Эти женщины и ведут себя соответствующе. Они гогочут над плоскими шутками своих спутников, откидываясь на спинку стула и запрокидывая голову, обнажая загар на шее и плечах, приобретенный в солярии. Поднимаясь из-за стола, блестят загорелыми коленками и вышагивают в направлении уборной. Высокие шпильки не позволяют им полностью расправлять ноги. Оно и понятно – солярий – это не тренажерный зал, он не добавляет гибкости суставам.

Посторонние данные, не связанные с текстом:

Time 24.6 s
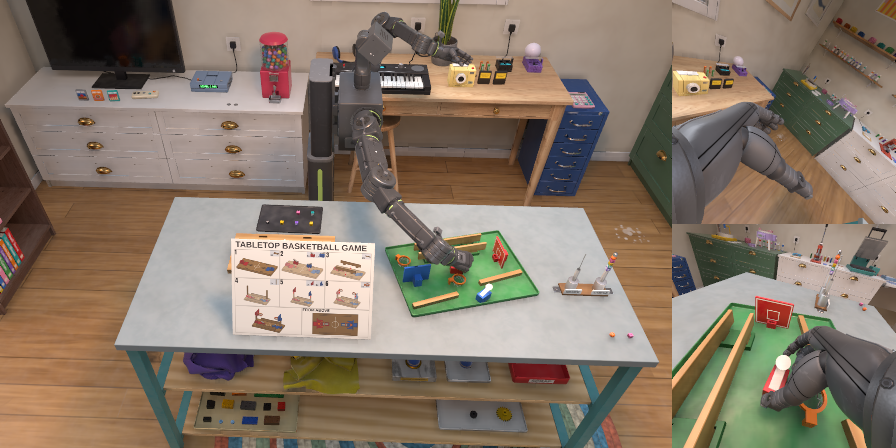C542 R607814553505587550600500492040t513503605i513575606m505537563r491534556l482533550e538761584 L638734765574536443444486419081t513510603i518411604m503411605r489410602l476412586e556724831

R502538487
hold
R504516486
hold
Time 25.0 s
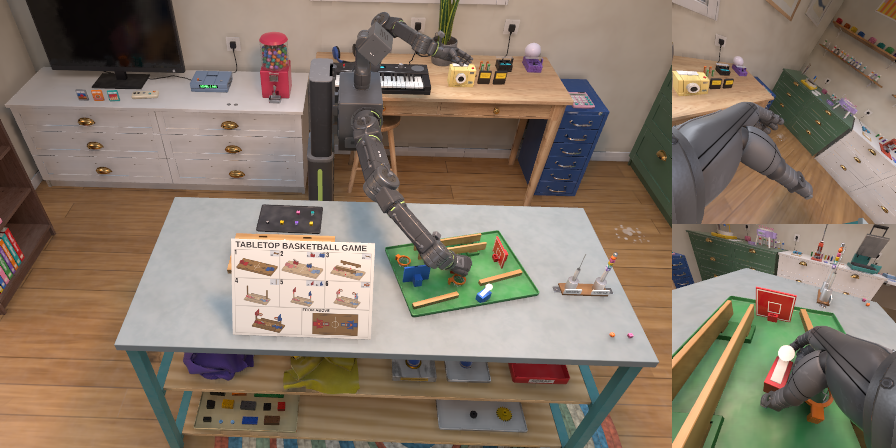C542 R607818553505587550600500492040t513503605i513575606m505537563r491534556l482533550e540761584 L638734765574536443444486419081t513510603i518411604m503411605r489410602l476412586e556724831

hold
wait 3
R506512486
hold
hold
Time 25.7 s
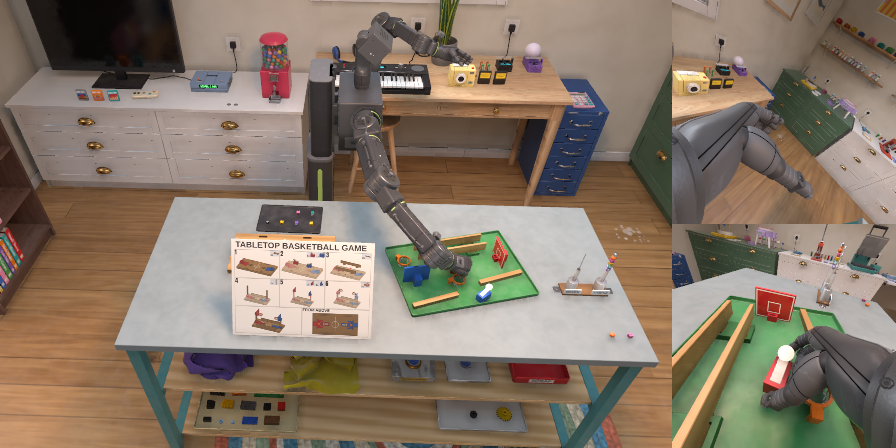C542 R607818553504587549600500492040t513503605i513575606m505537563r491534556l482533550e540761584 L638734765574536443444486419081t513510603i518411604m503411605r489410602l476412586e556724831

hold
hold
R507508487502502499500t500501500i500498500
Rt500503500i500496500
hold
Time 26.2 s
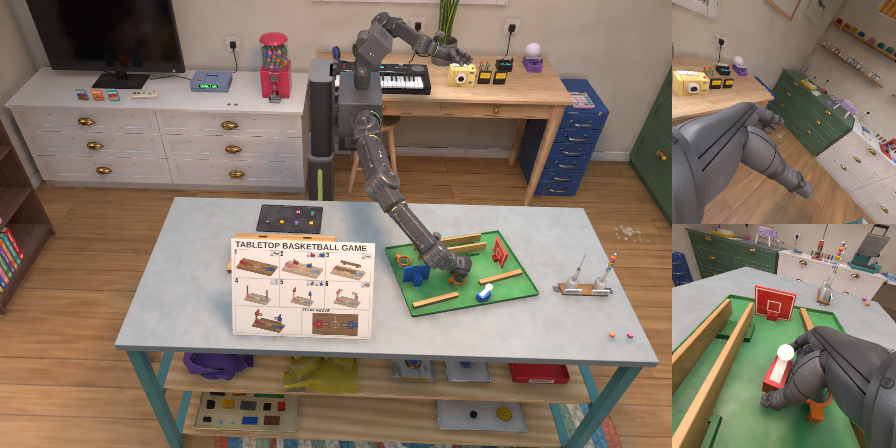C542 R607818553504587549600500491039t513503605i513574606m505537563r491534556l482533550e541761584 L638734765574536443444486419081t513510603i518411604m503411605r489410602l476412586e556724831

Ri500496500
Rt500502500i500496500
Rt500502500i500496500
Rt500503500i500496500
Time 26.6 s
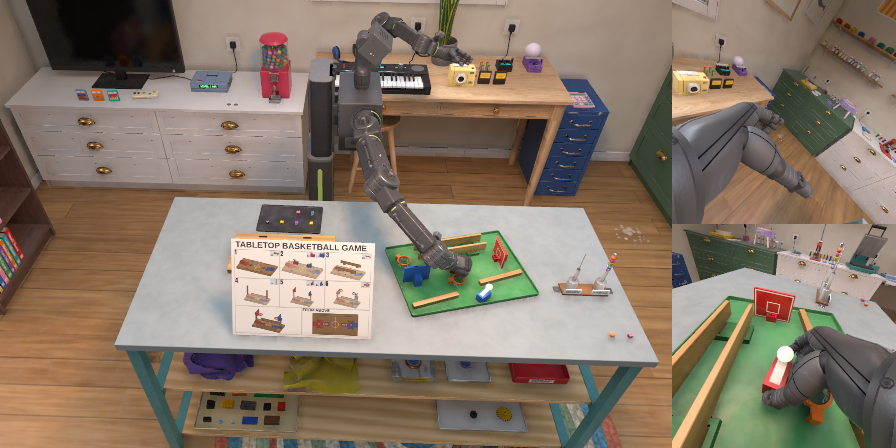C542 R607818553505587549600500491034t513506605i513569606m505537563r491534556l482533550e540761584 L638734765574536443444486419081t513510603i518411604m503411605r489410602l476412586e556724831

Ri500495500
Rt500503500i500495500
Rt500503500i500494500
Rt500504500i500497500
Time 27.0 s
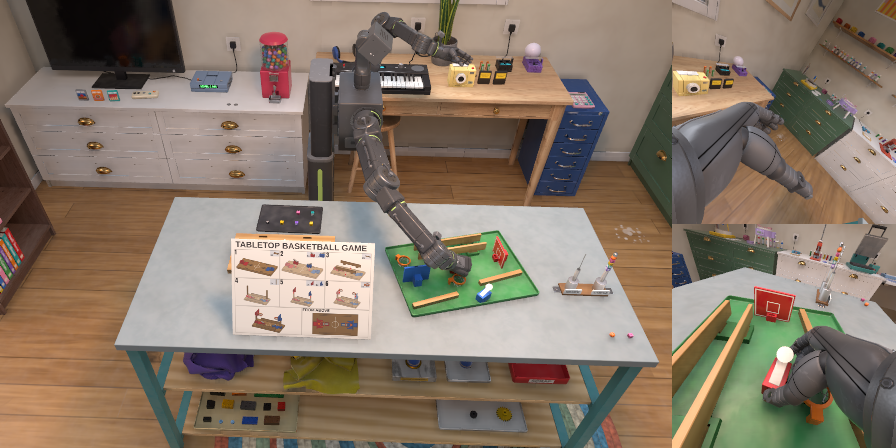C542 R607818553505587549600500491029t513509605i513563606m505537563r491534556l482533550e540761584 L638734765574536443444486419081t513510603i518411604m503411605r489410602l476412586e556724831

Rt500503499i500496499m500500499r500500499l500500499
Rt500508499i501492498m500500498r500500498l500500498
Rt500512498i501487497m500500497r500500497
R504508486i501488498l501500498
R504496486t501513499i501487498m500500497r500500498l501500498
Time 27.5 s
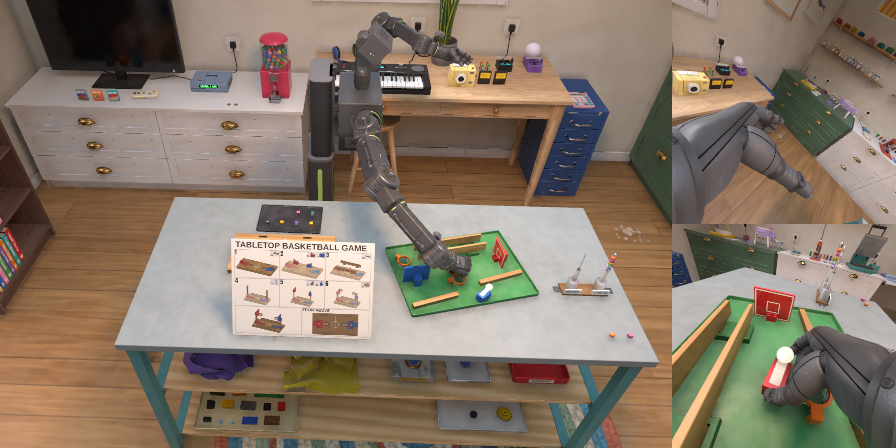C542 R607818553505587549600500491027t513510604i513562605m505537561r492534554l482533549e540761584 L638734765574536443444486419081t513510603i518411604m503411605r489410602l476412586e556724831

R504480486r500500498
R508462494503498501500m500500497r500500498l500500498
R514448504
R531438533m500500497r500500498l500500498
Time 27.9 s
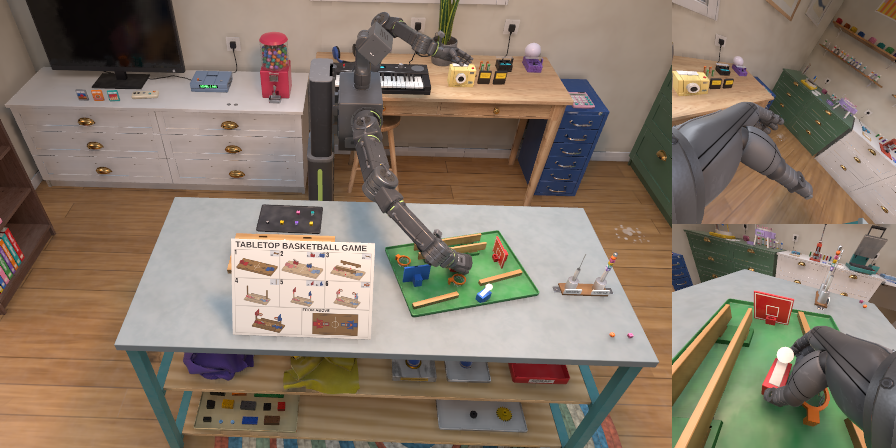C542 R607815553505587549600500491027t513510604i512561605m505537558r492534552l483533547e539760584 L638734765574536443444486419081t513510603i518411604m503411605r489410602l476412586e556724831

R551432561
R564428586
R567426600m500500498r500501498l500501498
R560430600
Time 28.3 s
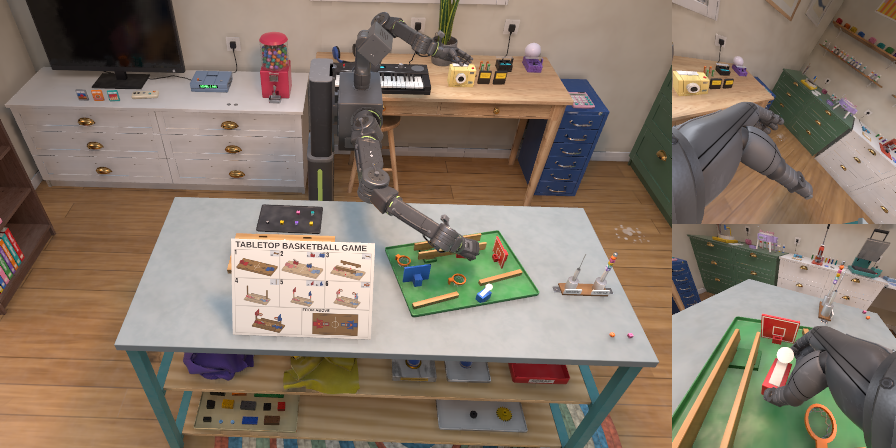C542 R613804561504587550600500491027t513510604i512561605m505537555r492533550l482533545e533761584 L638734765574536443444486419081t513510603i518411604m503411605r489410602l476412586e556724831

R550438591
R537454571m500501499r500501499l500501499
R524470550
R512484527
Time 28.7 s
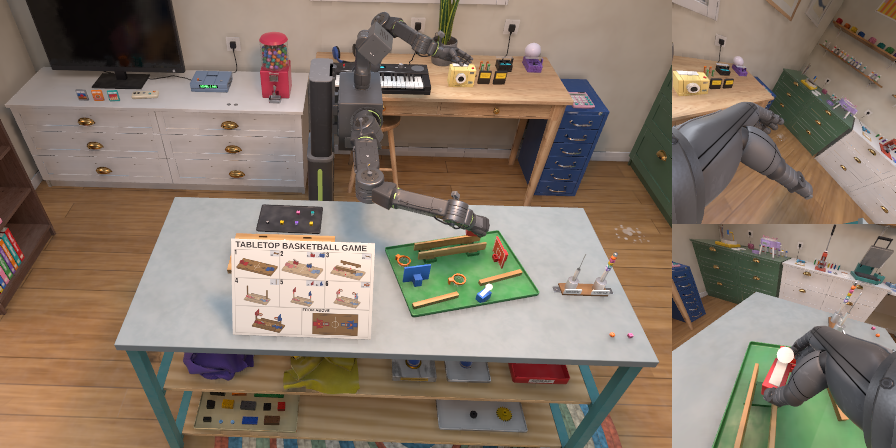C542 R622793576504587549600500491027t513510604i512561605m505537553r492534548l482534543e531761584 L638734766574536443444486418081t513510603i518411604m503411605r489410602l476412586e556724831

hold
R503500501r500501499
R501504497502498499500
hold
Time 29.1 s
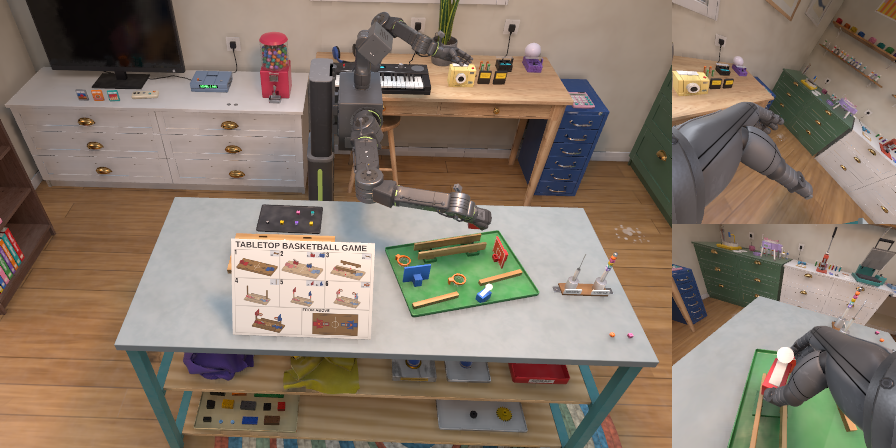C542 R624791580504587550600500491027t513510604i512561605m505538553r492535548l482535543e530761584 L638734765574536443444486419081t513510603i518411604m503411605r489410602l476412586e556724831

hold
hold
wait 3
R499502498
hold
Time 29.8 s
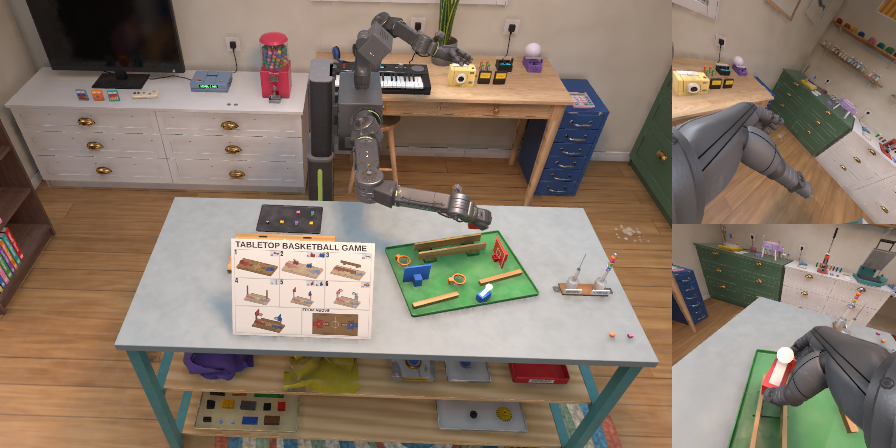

На противоположной стороне бара приятельницы жен этих самых боссов третьего эшелона уже звонят своим подругам, дабы по горячим следам прищучить измену. Чужуюизмену. Потому что сами эти приятельницы тоже с любовниками – не с мужьями. А те товарищи из ТНК прекрасно все это видят, понимают, что на них только что настучали, и растягивают губы в нахальную ухмылку, потому что им глубоко плевать. Они уверены, что ни одна здравомыслящая баба не бросит мужика с такой зарплатой. В их жизни, в их мировоззрении нет места для понятия любовь, в их понимании все измеряется в долларах… Ах да! Доллар нынче не в моде, конечно же в евро… Именно так – это автоматы по производству и растрачиванию денег, с единственным идеалом в голове – Москвой. Ох уж эта Москва!.. Там Мода, Культура, Гламур, Деньги! На этого идола они готовы молиться. Возвращаясь из командировки в столицу, они хвастаются приобретенными безделушками, и сияют, словно посетили Дельфийского оракула и получили божественное откровение. Хотя, все, что они посетили на самом деле – это пару ночных клубов. Богема местячкового значения. Блестящая, успешная, с уверенной походкой, на новеньких иномарках, с лозунгом на груди «Жизнь удалась!»… Десять лет назад, когда твоих денег едва хватало на пару бутылок «Слобожанского», подобный люд был вне досягаемости твоих возможностей. Паша–боксер, Паша–начальник рекламы АТМ–новости, при галстуке и с холеными пальцами – между вами была пропасть, вы были по разные стороны, по разные цивилизации. Сейчас эти Паши ближе, со многими из них приходится пересекаться по работе, можно завести знакомства, можно пить с ними виски (правда, не так часто, как они себе это позволяют), но делать этого нет никакого желания – они так и остались по другую вселенную. Все, что у них есть, не вызывает ни малейшего интереса. Все, что они имеют, похоже на пеструю целлофановую обертку, пахнет залежалым мусором. Если раньше они были вне пределов досягаемости твоих возможностей, то сейчас они вне пределов досягаемости твоих интересов. Они безнадежно скучны.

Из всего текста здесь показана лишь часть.